Current Concepts on Gastric Carcinoid Tumors

Section of Gastrointestinal Neuroendocrinology, First Department of Propaedeutic Internal Medicine, Laiko Hospital, University of Athens Medical School, Agiou Thoma 17, Goudi, 11527 Athens, Greece

Received 6 July 2012; Revised 31 October 2012; Accepted 19 November 2012

Academic Editor: Marcus Bahra

Copyright © 2012 George C. Nikou and Theodoros P. Angelopoulos. This is an open access article distributed under the Creative Commons Attribution License, which permits unrestricted use, distribution, and reproduction in any medium, provided the original work is properly cited.
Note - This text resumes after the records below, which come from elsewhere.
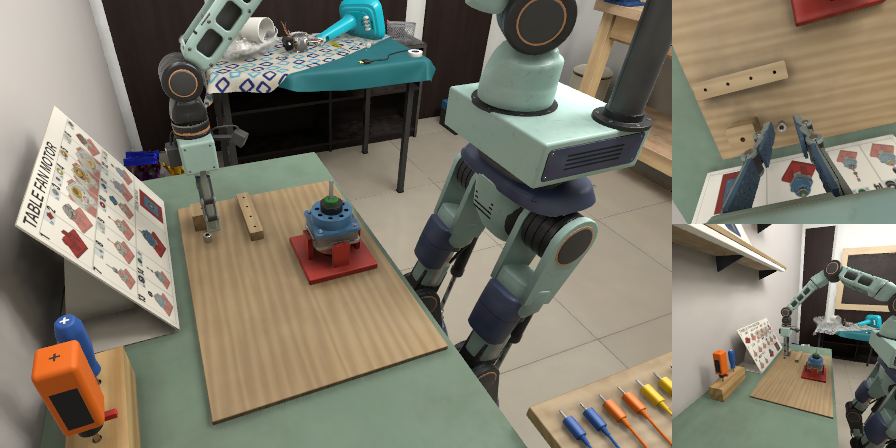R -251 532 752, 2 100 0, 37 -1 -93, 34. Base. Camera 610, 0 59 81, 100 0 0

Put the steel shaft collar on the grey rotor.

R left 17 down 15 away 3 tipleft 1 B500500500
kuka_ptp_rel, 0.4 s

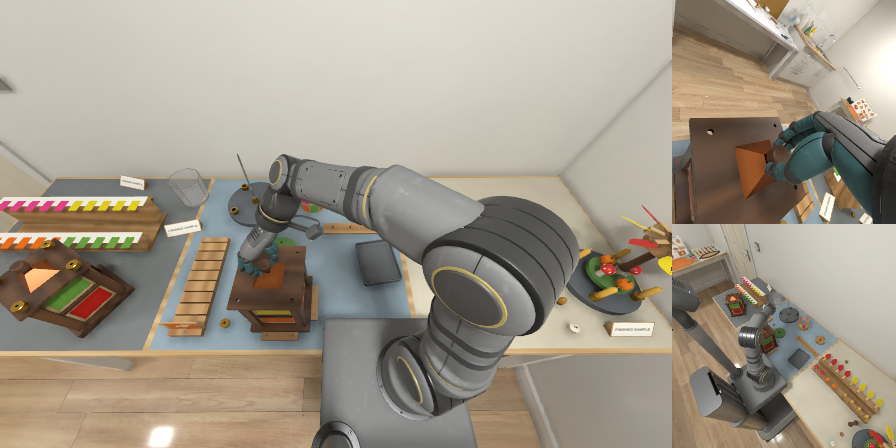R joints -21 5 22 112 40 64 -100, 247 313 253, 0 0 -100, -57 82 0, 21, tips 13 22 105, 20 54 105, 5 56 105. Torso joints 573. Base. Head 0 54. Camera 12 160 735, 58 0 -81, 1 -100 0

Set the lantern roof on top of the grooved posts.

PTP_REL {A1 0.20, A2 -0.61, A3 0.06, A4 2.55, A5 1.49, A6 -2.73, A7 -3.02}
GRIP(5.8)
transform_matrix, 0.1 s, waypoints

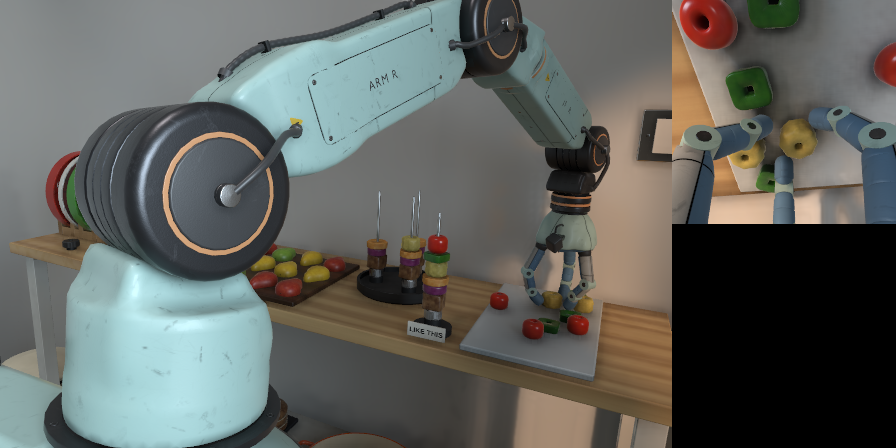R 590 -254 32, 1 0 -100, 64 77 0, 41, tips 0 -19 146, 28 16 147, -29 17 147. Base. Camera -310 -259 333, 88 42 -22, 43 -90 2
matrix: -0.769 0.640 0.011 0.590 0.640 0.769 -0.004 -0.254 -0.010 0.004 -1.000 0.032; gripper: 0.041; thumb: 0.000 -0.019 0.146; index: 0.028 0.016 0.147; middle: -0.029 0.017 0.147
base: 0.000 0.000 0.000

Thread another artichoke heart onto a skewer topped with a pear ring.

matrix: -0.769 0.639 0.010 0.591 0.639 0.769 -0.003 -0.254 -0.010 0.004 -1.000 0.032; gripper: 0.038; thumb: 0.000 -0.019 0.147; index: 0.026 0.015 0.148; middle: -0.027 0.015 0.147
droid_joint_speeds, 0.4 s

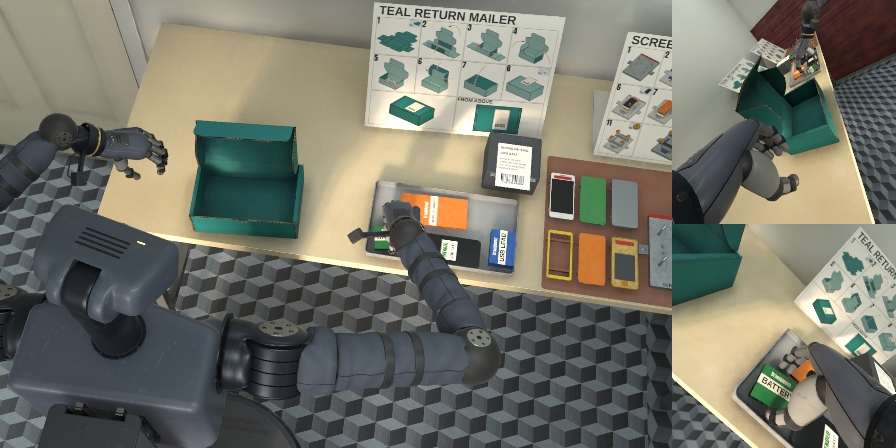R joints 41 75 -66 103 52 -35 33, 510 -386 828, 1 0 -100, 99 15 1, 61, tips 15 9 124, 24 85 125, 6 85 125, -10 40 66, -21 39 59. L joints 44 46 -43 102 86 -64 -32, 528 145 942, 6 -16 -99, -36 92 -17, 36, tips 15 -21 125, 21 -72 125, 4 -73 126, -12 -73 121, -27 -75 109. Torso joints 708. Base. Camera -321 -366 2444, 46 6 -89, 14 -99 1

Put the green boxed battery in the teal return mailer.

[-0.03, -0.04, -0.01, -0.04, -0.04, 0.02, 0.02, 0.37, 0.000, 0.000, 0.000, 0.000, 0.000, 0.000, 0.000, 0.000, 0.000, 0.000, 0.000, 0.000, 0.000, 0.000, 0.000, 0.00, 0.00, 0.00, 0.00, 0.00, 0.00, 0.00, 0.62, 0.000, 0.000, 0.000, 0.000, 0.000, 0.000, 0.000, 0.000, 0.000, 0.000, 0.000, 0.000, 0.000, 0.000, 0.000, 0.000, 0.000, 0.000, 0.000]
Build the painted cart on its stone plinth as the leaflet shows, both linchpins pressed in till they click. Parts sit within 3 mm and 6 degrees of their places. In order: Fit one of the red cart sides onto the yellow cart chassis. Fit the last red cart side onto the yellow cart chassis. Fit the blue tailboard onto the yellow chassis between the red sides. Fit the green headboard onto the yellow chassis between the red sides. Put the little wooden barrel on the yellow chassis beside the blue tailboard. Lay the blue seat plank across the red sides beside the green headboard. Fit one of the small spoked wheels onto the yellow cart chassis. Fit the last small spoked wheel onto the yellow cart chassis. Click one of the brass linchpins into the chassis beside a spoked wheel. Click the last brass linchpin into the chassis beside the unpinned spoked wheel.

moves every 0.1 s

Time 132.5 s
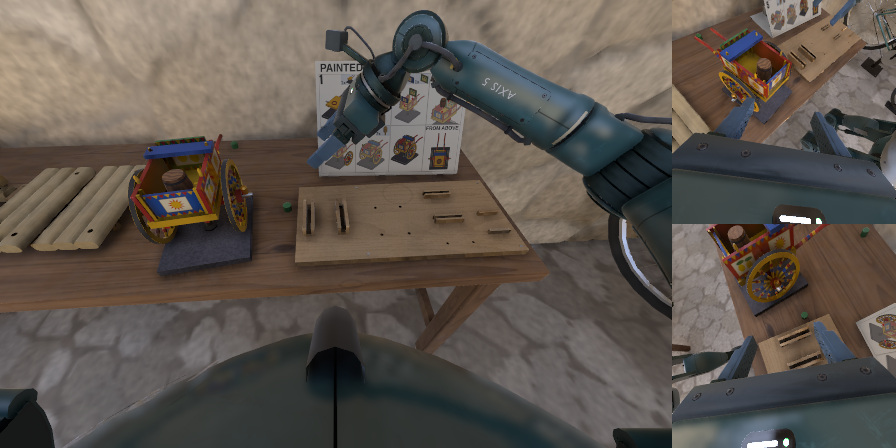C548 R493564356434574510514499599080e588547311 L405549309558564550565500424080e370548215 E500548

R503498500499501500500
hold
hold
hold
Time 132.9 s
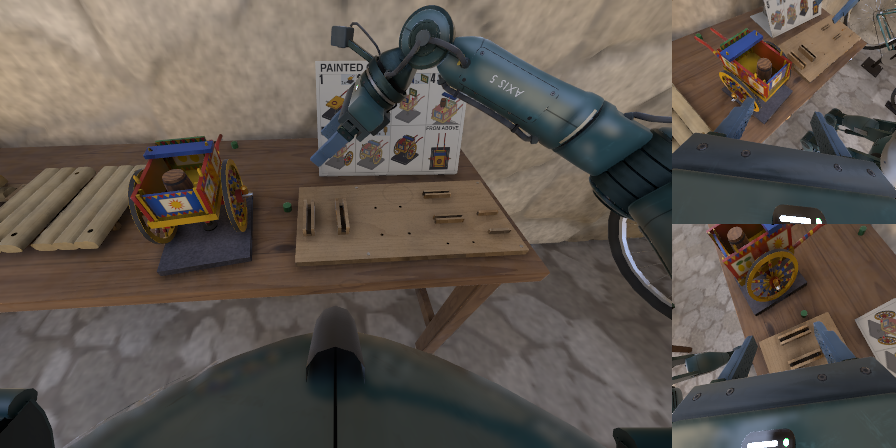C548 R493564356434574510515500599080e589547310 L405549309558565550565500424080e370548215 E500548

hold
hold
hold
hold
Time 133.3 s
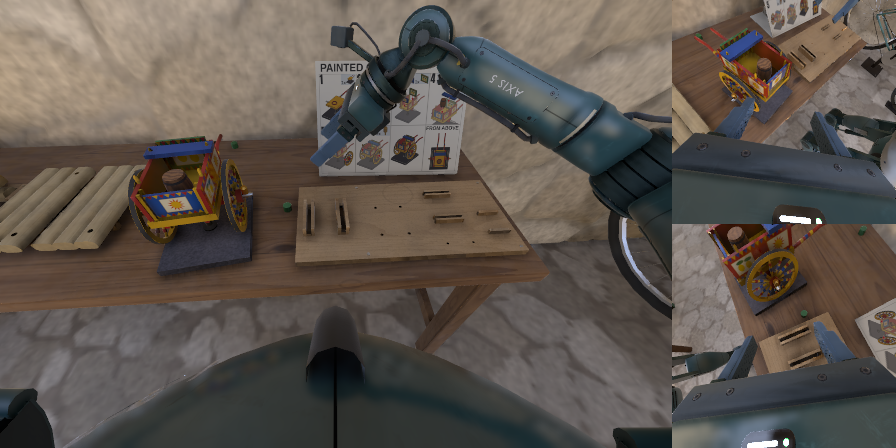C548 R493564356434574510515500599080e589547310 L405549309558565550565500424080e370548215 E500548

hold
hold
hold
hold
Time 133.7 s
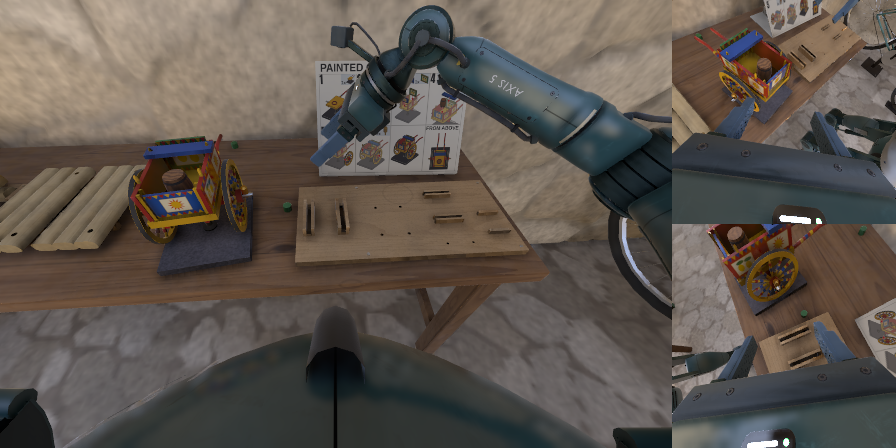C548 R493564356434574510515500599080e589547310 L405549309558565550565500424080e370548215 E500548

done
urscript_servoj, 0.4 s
Gastric carcinoid tumors (GCs) are rare lesions representing less than 10% of carcinoid tumors and less than 1% of all stomach neoplasms. There are three distinct types of gastric carcinoids; type I includes the vast majority (70–85%) of these neoplasms that are closely linked to chronic atrophic gastritis. Type II which accounts for 5–10 %, is associated with Zollinger-Ellison syndrome and often occurs in the context of multiple endocrine neoplasia type 1. Type III, finally, represents 15–25% of gastric carcinoids and is characterized by a far more aggressive course. The optimal clinical approach to GCs remains to be elucidated, depending upon type, size, and number of carcinoids. While there is universal agreement about the surgical treatment of type III GCs, current options for type I and II include simple surveillance, endoscopic polypectomy, surgical excision associated with or without surgical antrectomy, or total gastrectomy. Moreover, the introduction of somatostatin analogues could represent another therapeutic option.